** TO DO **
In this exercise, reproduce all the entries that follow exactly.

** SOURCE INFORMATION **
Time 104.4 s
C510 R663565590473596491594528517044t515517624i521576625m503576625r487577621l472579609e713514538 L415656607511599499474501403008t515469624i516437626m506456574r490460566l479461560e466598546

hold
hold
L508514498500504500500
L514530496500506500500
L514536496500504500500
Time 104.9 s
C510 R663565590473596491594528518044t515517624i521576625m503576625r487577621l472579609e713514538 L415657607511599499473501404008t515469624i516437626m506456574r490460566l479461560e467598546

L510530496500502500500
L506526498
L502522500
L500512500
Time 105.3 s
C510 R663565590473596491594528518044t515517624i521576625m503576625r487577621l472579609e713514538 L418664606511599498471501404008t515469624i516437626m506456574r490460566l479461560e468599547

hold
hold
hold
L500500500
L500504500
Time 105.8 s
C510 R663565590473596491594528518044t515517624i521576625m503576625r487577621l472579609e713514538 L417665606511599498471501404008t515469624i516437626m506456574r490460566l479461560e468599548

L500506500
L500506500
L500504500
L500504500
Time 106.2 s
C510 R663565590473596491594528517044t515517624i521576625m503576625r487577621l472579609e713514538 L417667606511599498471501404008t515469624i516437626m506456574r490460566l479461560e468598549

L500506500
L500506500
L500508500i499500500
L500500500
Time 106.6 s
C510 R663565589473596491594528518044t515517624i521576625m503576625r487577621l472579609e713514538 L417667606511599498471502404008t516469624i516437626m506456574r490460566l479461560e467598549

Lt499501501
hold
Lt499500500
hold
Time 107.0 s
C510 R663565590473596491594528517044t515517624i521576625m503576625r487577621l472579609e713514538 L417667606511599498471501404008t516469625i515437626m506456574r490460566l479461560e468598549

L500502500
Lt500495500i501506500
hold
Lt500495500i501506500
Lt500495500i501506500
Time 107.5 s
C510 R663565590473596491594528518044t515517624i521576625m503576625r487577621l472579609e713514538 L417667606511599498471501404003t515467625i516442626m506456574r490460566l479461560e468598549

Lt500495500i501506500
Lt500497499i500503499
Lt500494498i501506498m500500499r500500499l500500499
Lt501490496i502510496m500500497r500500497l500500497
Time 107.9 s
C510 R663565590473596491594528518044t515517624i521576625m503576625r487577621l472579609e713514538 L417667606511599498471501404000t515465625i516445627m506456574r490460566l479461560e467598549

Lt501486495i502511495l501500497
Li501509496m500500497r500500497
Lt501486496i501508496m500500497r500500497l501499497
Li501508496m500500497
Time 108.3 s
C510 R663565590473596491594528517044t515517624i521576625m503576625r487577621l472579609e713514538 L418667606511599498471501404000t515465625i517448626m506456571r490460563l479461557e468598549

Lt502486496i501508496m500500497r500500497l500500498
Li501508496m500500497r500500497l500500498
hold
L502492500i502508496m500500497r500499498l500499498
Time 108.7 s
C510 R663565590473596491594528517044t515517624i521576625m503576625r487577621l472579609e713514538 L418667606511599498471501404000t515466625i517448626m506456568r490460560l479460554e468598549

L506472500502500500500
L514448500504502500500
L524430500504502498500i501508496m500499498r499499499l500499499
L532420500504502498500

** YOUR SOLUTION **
Time 104.4 s
C510 R663565590473596491594528517044t515517624i521576625m503576625r487577621l472579609e713514538 L415656607511599499474501403008t515469624i516437626m506456574r490460566l479461560e466598546

hold
hold
L508514498500504500500
L514530496500506500500
L514536496500504500500
Time 104.9 s
C510 R663565590473596491594528518044t515517624i521576625m503576625r487577621l472579609e713514538 L415657607511599499473501404008t515469624i516437626m506456574r490460566l479461560e467598546

L510530496500502500500
L506526498
L502522500
L500512500
Time 105.3 s
C510 R663565590473596491594528518044t515517624i521576625m503576625r487577621l472579609e713514538 L418664606511599498471501404008t515469624i516437626m506456574r490460566l479461560e468599547

hold
hold
hold
L500500500
L500504500
Time 105.8 s
C510 R663565590473596491594528518044t515517624i521576625m503576625r487577621l472579609e713514538 L417665606511599498471501404008t515469624i516437626m506456574r490460566l479461560e468599548

L500506500
L500506500
L500504500
L500504500
Time 106.2 s
C510 R663565590473596491594528517044t515517624i521576625m503576625r487577621l472579609e713514538 L417667606511599498471501404008t515469624i516437626m506456574r490460566l479461560e468598549

L500506500
L500506500
L500508500i499500500
L500500500
Time 106.6 s
C510 R663565589473596491594528518044t515517624i521576625m503576625r487577621l472579609e713514538 L417667606511599498471502404008t516469624i516437626m506456574r490460566l479461560e467598549

Lt499501501
hold
Lt499500500
hold
Time 107.0 s
C510 R663565590473596491594528517044t515517624i521576625m503576625r487577621l472579609e713514538 L417667606511599498471501404008t516469625i515437626m506456574r490460566l479461560e468598549

L500502500
Lt500495500i501506500
hold
Lt500495500i501506500
Lt500495500i501506500
Time 107.5 s
C510 R663565590473596491594528518044t515517624i521576625m503576625r487577621l472579609e713514538 L417667606511599498471501404003t515467625i516442626m506456574r490460566l479461560e468598549

Lt500495500i501506500
Lt500497499i500503499
Lt500494498i501506498m500500499r500500499l500500499
Lt501490496i502510496m500500497r500500497l500500497
Time 107.9 s
C510 R663565590473596491594528518044t515517624i521576625m503576625r487577621l472579609e713514538 L417667606511599498471501404000t515465625i516445627m506456574r490460566l479461560e467598549

Lt501486495i502511495l501500497
Li501509496m500500497r500500497
Lt501486496i501508496m500500497r500500497l501499497
Li501508496m500500497
Time 108.3 s
C510 R663565590473596491594528517044t515517624i521576625m503576625r487577621l472579609e713514538 L418667606511599498471501404000t515465625i517448626m506456571r490460563l479461557e468598549

Lt502486496i501508496m500500497r500500497l500500498
Li501508496m500500497r500500497l500500498
hold
L502492500i502508496m500500497r500499498l500499498
Time 108.7 s
C510 R663565590473596491594528517044t515517624i521576625m503576625r487577621l472579609e713514538 L418667606511599498471501404000t515466625i517448626m506456568r490460560l479460554e468598549

L506472500502500500500
L514448500504502500500
L524430500504502498500i501508496m500499498r499499499l500499499
L532420500504502498500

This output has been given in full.